The present disclosure also includes a control arrangement 10 for evaluating integrity of a forward osmosis (FO) membrane 2c of a FO-device 2 in a dialysis solution generation apparatus 1. The FO-device 2 is configured to be used in a FO session for diluting a dialysis concentrate in a process of producing a dialysis solution. Hence, the FO session refers to diluting a dialysis concentrate. FO-membrane 2c separates a first side 2a from a second side 2b of the FO-device 2. The control arrangement 10 comprises an effluent pump 3 configured to provide a flow of electrolyte solution. The control arrangement 10 further comprises a concentrate pump 5 configured to provide a flow of low-electrolyte solution. The control arrangement 10 also comprises a conductivity sensor 7 configured to sense a conductivity of a solution generated from the second side 2b. The control arrangement 10 is configured to pass electrolyte solution at the first side 2a, using the effluent pump 3. The control arrangement 10 is also configured to pass low-electrolyte solution at the second side 2b, using the concentrate pump 5. The control arrangement 10 is further configured to measure conductivity, using the conductivity sensor 7, of a solution generated from the second side 2b. The control arrangement 10 is also configured to evaluate the integrity of the FO- membrane based on whether the measured conductivity meets conductivity criteria, wherein the conductivity criteria include or define the conductivity of a solution generated from the second side with an equivalent electrolyte solution and an equivalent low-electrolyte solution and using a FO-membrane that is intact or has integrity.

In some embodiments, the control arrangement 10 is configured to determine a lack of integrity of the FO-membrane 2c, upon determining that the measured conductivity indicates a conductivity change from a conductivity of the low-electrolyte solution that is greater than a threshold conductivity change.

In some embodiments, the control arrangement 10 is configured to pass the low-electrolyte solution at the second side 2b at a hydrostatic pressure that is lower than the hydrostatic pressure at the first side 2a, thereby disabling convective transport from the first side 2a to the second side 2b.
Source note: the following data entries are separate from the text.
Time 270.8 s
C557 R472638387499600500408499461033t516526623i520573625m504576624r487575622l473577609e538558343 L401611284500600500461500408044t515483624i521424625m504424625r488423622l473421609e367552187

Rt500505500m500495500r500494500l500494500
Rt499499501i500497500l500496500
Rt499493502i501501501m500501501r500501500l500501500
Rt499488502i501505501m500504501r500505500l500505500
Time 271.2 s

A determined lack of integrity of the FO-membrane 2c is then indicative of a solute diffusive error of the FO-membrane 2c.

In some embodiments, the control arrangement 10 is configured (i) to pass the low- electrolyte solution at the second side 2b at a hydrostatic pressure that is higher than the hydrostatic pressure at the first side 2a, (ii) to measure conductivity of the solution generated from the second side, using the conductivity sensor 7, and (iii) to determine that the lack of integrity of the FO-membrane 2c is due to a leak in the FO-membrane 2c upon determining that the measured conductivity is indicates a greater conductivity change than the conductivity change generated at the higher hydrostatic pressure at the second side.
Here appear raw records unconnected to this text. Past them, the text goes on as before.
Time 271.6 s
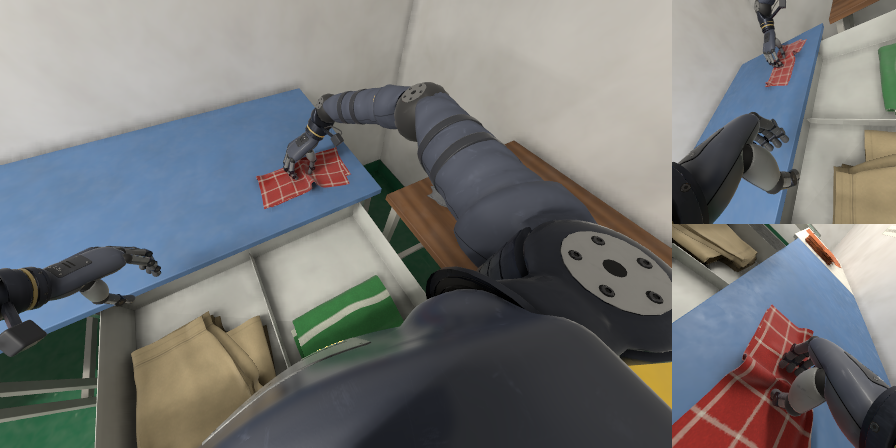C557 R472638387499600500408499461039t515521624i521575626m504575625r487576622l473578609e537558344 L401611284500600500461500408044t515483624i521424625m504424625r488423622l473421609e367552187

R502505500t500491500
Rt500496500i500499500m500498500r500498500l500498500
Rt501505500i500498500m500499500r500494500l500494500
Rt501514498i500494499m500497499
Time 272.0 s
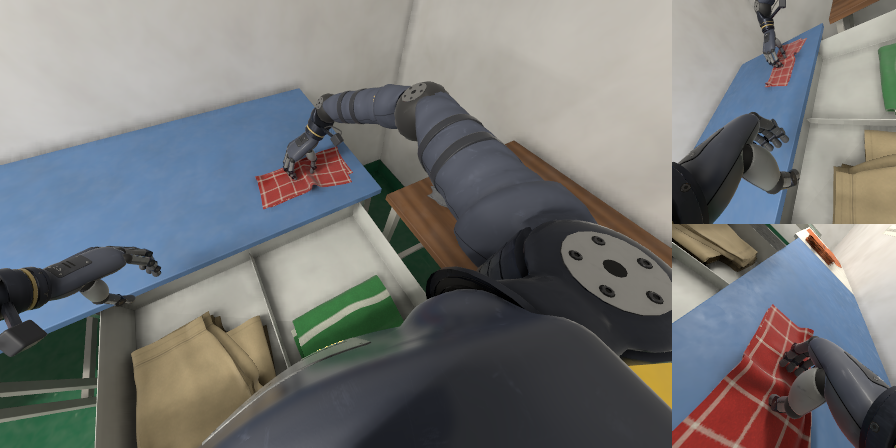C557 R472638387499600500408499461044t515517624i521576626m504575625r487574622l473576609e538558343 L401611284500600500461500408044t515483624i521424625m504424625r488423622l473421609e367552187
In some embodiments, the control arrangement 10 is configured to pass the low-electrolyte solution at the second side 2b at an osmotic pressure that is higher than the osmotic pressure at the first side 2a, thereby enabling diffusive water transport from the first side 2a to the second side 2b. Or, the control arrangement 10 is configured to pass low-electrolyte solution at the second side at a lower osmotic pressure than the osmotic pressure at the first side 2a, thereby enabling diffusive water transport from the second side 2b to the first side 2a.
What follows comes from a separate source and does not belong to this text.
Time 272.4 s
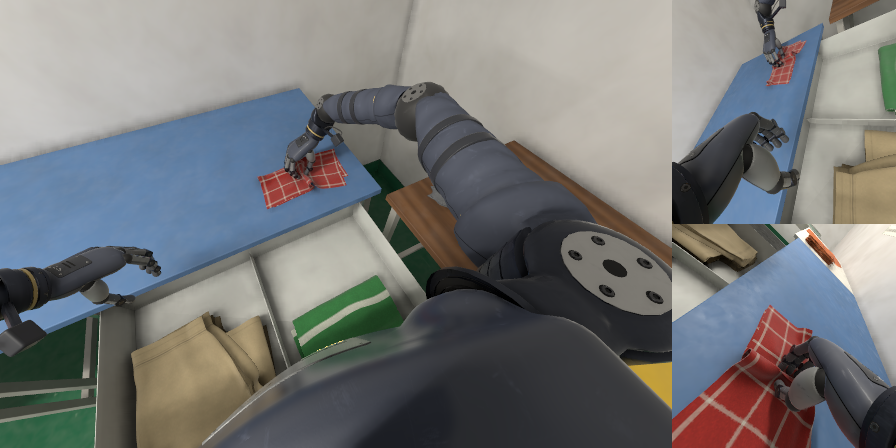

In some embodiments, the control arrangement 10 is configured to control the hydrostatic pressure using the drain pump 4. The control arrangement 10 may be configured to perform any one of the herein described aspects, embodiments or examples. While the invention has been described in connection with what are presently considered to be the most practical and preferred embodiments, it is to be understood that the invention is not to be limited to the disclosed embodiments, but on the contrary, is intended to cover various modifications and equivalent arrangements included within the scope of the appended claims.